やむをえないので、直接、妙源寺へ向かいました。
JR 名古屋駅から、東海道本線を普通列車で40分ほど行くと西岡崎駅に着きます。この駅から妙源寺までは、歩いて5分もかかりません。
山門の前には、「親鸞聖人説法旧跡 柳堂」と刻まれた立派な石碑が建っています。
柳堂は、予想していたよりも小さな建物でした。江戸時代に再建されたものなので、親鸞聖人の時代の規模は分かりませんが、写真のように、「国宝柳堂」と刻まれた石柱の文字が際立って見えました。
国の重要文化財に指定されている妙源寺柳堂
しかし、柳堂の背後にある妙源寺は、さびれています。人の気配がありません。廃寺ではないかと感じるほどです。
近くの道路を歩いている人に、「妙源寺の住職と連絡を取るには、どうすればいいですか」と尋ねると、「この寺には、今、誰もいませんよ。住職が死んでから、跡を継ぐ人がいないのです。由緒ある寺なのに、寂しくなりました」という答えが返ってきました。
しかたないので、図書館で資料を探しました。
江戸時代に発刊された『二十四輩順拝図会』には、親鸞聖人のご旧跡の情報が集められています。『柳堂妙源寺縁起』も手に入りました。これらをもとに、柳堂のいわれをまとめてみましょう。

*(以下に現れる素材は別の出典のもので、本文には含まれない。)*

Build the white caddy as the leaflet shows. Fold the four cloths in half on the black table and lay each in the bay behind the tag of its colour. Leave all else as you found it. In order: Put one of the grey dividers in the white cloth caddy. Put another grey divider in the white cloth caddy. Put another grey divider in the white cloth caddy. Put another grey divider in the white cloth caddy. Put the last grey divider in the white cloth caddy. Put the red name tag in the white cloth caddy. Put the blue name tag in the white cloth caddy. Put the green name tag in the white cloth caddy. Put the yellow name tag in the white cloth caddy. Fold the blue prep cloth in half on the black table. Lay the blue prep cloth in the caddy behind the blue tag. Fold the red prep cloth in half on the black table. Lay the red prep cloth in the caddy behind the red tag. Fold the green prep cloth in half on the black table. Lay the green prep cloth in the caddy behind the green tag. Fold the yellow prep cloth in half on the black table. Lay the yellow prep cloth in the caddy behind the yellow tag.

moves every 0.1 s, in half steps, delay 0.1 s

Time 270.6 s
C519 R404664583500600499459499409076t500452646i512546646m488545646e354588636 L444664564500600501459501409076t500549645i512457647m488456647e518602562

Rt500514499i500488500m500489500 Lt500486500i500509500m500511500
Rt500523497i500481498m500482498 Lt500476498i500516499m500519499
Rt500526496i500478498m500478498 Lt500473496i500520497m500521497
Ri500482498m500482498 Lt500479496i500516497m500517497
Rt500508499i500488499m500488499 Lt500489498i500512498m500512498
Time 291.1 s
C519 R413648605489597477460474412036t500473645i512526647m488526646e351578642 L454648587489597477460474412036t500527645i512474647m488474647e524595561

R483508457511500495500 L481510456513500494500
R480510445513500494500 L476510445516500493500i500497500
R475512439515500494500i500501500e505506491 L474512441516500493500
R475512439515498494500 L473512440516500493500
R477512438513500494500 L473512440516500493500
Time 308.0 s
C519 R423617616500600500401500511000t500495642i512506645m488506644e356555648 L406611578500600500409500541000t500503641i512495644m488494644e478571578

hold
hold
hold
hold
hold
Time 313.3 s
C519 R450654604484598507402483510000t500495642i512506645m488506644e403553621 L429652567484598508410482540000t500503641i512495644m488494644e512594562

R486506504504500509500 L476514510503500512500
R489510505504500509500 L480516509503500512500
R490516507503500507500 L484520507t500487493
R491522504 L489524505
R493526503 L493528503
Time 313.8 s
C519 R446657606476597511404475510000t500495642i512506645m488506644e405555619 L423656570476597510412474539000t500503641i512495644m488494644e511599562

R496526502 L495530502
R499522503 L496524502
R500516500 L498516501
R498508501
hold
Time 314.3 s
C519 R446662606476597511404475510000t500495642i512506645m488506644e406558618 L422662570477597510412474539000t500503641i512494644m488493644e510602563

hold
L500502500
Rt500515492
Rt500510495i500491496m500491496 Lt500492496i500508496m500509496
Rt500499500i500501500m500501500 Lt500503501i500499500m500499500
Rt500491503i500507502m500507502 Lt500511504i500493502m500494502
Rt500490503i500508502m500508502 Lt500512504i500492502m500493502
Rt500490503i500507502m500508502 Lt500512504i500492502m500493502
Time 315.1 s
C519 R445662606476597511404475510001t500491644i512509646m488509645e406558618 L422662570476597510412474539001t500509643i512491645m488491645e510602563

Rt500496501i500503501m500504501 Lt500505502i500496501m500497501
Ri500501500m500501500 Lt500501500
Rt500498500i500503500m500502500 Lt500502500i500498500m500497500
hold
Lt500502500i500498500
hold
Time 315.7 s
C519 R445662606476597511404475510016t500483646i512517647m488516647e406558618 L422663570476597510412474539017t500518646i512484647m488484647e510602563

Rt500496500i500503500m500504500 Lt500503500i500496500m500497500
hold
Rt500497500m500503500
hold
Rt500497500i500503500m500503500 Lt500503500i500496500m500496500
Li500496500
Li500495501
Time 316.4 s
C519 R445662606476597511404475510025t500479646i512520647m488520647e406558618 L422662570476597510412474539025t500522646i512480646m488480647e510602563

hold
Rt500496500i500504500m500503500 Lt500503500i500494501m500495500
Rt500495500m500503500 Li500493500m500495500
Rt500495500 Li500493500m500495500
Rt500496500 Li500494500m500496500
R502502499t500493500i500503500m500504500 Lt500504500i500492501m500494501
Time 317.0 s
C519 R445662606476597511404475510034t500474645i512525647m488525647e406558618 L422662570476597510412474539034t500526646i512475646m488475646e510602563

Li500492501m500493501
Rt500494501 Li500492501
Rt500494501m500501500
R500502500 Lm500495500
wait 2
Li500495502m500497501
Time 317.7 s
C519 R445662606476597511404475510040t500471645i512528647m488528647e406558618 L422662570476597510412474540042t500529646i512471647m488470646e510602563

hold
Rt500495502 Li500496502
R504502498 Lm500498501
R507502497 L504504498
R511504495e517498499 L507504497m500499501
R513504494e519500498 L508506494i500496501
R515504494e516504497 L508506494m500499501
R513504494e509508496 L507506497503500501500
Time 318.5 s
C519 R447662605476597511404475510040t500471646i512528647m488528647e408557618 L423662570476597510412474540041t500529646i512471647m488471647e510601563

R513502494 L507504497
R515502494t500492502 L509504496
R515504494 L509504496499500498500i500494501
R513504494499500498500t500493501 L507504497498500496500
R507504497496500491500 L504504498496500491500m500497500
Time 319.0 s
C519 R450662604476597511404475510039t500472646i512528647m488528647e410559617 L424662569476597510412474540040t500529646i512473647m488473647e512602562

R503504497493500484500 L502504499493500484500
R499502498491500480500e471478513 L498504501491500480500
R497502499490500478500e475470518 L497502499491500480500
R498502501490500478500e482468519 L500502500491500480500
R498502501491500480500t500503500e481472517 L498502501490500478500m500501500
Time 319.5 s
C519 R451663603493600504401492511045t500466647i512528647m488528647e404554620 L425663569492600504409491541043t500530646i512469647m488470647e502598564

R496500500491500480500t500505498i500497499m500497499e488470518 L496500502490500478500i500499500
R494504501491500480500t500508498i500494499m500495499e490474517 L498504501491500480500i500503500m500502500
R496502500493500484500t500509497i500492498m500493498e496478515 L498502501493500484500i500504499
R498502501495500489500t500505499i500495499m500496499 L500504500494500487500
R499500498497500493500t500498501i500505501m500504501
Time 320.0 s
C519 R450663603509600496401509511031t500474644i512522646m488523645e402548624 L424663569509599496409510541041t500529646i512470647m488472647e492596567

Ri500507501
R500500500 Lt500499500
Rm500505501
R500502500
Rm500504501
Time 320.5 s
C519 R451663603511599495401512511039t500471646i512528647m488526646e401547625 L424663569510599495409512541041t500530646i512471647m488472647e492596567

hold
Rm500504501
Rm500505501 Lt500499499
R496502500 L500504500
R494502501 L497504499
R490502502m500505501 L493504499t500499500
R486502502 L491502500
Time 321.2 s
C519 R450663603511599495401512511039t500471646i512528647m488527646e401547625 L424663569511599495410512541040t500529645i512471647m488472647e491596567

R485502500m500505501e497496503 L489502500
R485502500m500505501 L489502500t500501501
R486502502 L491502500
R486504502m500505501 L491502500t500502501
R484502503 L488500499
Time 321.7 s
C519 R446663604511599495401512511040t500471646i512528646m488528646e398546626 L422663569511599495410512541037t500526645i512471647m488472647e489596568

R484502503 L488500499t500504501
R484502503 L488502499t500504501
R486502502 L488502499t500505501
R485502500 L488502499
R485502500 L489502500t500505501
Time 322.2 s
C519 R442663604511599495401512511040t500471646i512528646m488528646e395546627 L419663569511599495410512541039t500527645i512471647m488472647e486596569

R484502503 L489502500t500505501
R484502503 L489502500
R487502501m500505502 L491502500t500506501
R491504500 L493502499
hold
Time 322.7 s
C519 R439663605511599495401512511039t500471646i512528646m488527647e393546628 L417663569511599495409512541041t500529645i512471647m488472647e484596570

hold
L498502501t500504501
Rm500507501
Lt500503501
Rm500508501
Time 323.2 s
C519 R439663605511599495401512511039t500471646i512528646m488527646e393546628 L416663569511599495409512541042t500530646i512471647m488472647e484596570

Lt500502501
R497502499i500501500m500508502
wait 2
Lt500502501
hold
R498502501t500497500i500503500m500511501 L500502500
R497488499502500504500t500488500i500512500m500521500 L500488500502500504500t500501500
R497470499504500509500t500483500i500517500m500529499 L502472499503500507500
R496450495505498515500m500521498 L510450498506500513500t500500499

親鸞聖人が、関東から京都へ向かわれたことは、当時、ビッグニュースとして東海道を駆け抜けたと思われます。
三河国(現在の愛知県東部)では、碧海郡の領主・安藤信平が、「この機会に、有名な親鸞聖人から仏法を聞かせていただきたい」と、聖人がお通りになるのをお待ちしていました。
安藤信平は、城主として地位や財産に恵まれていましたが、そのような幸せは、いつまでも続くものではない、と感じていたのです。
文暦2年(1235)2月12日。 安藤信平は、親鸞聖人を城内の柳堂へお招きし、「人は、なぜ生きるのでしょうか。どうすれば、変わらぬ幸せになれるのでしょうか」とお尋ねしました。
親鸞聖人は、「この世は、すべて無常であり、いつまでも続く幸せはありません。しかも一番大切な自分の命にも限りがあります。死んだらどこへ行くのか。この後生暗い心を解決して、この世から永久に変わらぬ幸せになることが、仏教を聞く目的なのです。阿弥陀仏は、すべての人を、必ず絶対の幸福に救うと誓われています。阿弥陀仏の本願を真剣に聞き求めなさい」と教えられました。
安藤信平は、目が覚める思いがしました。「これこそ、私が求めていた真実の教えだ」と喜び、その場で、城主の位を弟に譲って、親鸞聖人のお弟子・念信房となったのです。